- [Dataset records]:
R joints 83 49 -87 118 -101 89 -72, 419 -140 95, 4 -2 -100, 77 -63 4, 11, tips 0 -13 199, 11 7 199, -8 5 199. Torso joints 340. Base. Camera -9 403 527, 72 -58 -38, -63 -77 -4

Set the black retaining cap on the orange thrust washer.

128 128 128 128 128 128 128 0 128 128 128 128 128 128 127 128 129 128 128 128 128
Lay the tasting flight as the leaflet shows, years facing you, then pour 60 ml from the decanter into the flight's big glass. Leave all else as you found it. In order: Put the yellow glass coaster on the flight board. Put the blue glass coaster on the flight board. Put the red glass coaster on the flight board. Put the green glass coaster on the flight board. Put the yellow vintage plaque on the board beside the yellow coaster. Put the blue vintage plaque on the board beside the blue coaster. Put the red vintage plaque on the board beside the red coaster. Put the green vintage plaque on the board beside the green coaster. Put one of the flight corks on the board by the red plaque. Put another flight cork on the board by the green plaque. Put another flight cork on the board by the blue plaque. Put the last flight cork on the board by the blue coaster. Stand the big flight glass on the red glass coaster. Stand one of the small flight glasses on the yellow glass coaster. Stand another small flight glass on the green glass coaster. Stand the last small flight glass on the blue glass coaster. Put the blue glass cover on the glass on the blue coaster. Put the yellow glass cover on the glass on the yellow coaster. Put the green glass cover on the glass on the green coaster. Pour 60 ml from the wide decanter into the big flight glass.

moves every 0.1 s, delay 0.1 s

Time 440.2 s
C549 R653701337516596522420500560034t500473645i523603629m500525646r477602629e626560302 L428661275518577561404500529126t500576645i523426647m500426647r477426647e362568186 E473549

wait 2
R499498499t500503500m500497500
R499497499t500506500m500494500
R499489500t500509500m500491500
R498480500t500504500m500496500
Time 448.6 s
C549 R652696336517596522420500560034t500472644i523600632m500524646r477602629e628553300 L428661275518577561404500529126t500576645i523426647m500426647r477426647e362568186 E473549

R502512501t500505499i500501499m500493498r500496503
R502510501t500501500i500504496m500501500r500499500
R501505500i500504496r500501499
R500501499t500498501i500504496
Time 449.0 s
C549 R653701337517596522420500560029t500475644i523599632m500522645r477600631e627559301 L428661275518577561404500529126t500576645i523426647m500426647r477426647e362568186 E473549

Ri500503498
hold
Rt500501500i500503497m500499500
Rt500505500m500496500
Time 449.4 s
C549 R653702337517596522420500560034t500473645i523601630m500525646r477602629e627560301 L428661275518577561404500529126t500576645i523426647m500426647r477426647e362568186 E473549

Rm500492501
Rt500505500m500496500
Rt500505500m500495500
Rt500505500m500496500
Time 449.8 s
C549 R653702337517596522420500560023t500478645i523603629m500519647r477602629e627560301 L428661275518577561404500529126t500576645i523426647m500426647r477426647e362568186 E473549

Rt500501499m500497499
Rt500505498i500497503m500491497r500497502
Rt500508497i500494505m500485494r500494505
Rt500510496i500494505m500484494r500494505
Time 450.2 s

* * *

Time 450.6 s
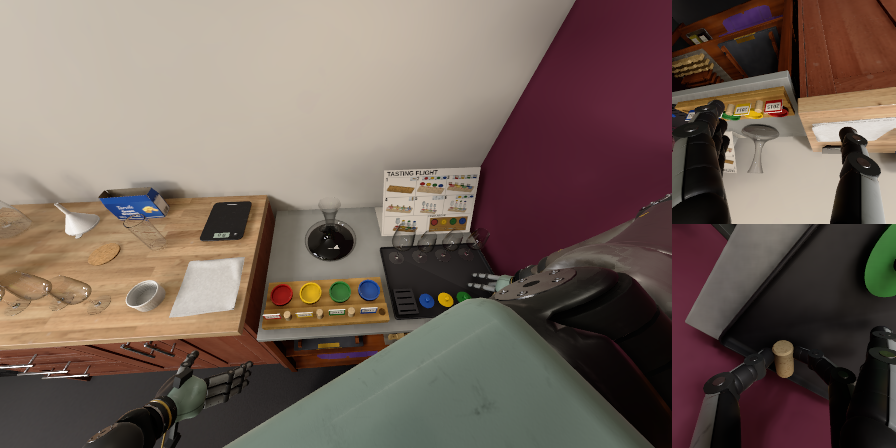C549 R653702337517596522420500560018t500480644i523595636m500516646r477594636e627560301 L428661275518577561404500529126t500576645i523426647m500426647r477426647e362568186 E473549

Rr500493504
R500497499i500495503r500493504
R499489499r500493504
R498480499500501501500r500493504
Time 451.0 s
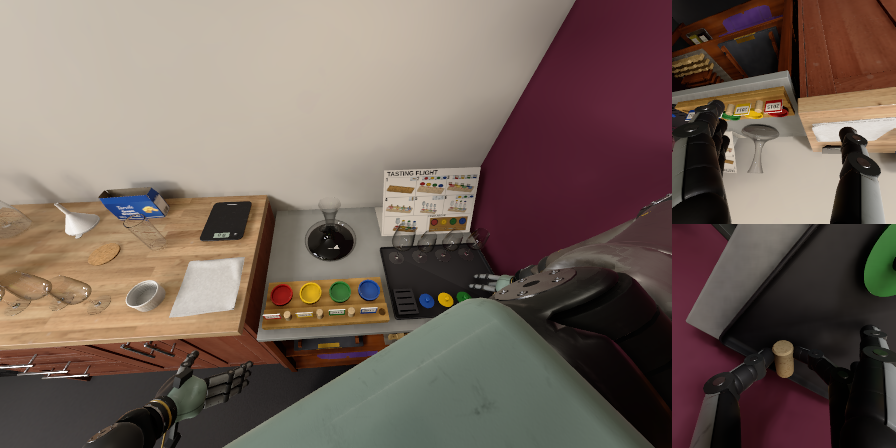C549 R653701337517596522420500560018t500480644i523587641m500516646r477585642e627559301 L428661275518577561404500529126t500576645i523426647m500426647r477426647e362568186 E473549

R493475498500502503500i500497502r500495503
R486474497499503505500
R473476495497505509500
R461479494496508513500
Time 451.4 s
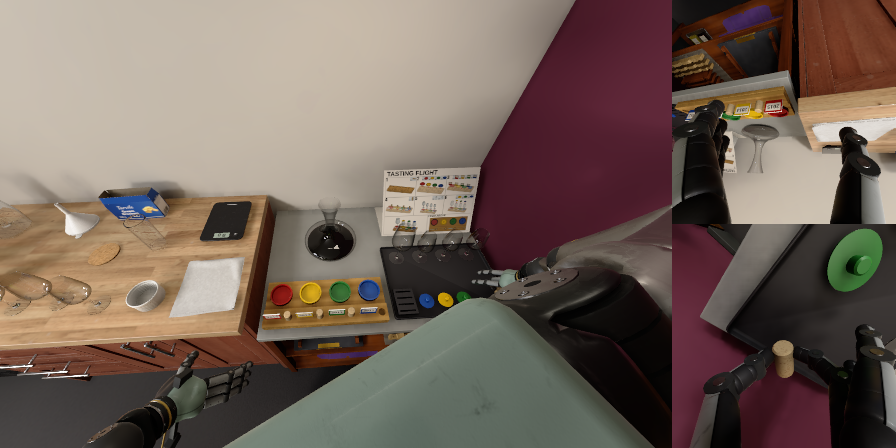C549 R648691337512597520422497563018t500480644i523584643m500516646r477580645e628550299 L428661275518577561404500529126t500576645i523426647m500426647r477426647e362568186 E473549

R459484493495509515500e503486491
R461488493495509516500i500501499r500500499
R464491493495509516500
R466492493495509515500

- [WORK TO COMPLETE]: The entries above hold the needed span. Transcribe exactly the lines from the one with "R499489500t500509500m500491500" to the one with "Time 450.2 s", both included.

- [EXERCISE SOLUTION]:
R499489500t500509500m500491500
R498480500t500504500m500496500
Time 448.6 s
C549 R652696336517596522420500560034t500472644i523600632m500524646r477602629e628553300 L428661275518577561404500529126t500576645i523426647m500426647r477426647e362568186 E473549

R502512501t500505499i500501499m500493498r500496503
R502510501t500501500i500504496m500501500r500499500
R501505500i500504496r500501499
R500501499t500498501i500504496
Time 449.0 s
C549 R653701337517596522420500560029t500475644i523599632m500522645r477600631e627559301 L428661275518577561404500529126t500576645i523426647m500426647r477426647e362568186 E473549

Ri500503498
hold
Rt500501500i500503497m500499500
Rt500505500m500496500
Time 449.4 s
C549 R653702337517596522420500560034t500473645i523601630m500525646r477602629e627560301 L428661275518577561404500529126t500576645i523426647m500426647r477426647e362568186 E473549

Rm500492501
Rt500505500m500496500
Rt500505500m500495500
Rt500505500m500496500
Time 449.8 s
C549 R653702337517596522420500560023t500478645i523603629m500519647r477602629e627560301 L428661275518577561404500529126t500576645i523426647m500426647r477426647e362568186 E473549

Rt500501499m500497499
Rt500505498i500497503m500491497r500497502
Rt500508497i500494505m500485494r500494505
Rt500510496i500494505m500484494r500494505
Time 450.2 s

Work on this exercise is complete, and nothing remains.